One example they use was Gerty Simon, a photographer in Berlin. “In Berlin in the 1920s and 1930s, Simon had many prominent and notable subjects, such as Albert Einstein, Alfred Kerr and his daughter Judith Kerr, and Käthe Kollwitz. Simon was part of the thriving cultural scene in Berlin and photographed many of its leading lights such as actress Lotte Lenya and artist Renée Sintenis. When the Nazis rose to power in 1933, Simon found herself at particular risk of persecution, because of her religion (she was a Jew) and because many of the people that she photographed were socialists or anti-fascists who were opposed to the Nazis. Gerty Simon emigrated to Britain in 1933 with her son Bernard, whose school had also been relocated.”
But, yes, you are the second person to take issue with the phrasing I used. So I should change it. Obviously it’s not ideal lol.
We were curious about why you didn’t talk about the book that ass read to his daughters. The story of Hansel and Gretel and the witch being burden in the oven must have been significant. Please tell us about that
The short answer is that I got back from the theater and there’s only so much that stays in my head lol. Now that you mention it, I do remember telling myself to remember that. Specifically because of the oven. But then completely forgot.

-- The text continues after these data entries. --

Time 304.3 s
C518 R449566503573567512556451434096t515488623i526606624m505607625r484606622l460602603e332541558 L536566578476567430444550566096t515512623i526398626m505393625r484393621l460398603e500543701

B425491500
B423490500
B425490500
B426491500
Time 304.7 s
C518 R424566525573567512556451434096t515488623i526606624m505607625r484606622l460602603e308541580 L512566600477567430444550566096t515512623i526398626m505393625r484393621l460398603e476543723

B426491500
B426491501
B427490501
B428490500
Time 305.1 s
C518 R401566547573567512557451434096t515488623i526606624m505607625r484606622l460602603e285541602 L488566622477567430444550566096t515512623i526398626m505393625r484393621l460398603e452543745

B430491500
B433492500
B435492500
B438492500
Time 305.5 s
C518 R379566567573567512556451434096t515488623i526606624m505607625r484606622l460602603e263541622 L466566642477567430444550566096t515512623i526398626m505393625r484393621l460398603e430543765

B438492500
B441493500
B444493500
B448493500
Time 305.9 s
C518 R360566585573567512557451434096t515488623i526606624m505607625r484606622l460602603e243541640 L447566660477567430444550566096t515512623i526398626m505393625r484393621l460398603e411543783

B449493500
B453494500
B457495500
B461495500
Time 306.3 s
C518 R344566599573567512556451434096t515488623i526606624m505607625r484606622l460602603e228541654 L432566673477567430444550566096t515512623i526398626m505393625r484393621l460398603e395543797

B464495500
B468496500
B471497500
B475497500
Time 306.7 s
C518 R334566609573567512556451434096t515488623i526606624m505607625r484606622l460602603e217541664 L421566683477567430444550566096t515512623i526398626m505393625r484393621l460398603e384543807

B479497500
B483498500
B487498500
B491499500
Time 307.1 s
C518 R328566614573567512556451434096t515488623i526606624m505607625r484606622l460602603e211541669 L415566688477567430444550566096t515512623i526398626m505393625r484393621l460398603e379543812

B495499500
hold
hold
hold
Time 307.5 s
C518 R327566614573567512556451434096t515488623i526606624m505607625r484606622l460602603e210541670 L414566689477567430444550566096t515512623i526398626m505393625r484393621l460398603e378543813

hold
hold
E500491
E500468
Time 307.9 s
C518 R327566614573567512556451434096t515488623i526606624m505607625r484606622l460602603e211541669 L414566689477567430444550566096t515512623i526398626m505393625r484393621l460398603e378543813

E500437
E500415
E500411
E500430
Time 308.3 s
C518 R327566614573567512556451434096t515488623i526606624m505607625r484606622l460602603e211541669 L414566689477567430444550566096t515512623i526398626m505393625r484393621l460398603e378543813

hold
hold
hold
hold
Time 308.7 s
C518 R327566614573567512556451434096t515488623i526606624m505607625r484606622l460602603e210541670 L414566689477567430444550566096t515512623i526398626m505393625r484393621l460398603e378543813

I think the answer here is the most obvious one. It’s ties to the obliviousness that the family has to have to live how they do. In the story, the villain is the one who puts people in the oven. Yet here they read this story without seemingly ever considering that they’re the “witch”. There’s that mental wall that’s as tall and effective as the real wall that divides the quaint home-life with the horrors on the concentration camp.
Sorry, but you’re just wrong. Inaccurate. The Hoss family adults aren’t playing ignorant to what’s happening next door, they’re active participants. They choose to benefit from it. Hoss works inside the camp every day. Hedwig makes flippant comments about “the Jews over the wall” and how clever they are for hiding diamonds in toothpaste. She loves t getting clothes, lipstick and fur coats taken from the inhabitants. She is very well aware and enthusiastic about the murder going on in the camp.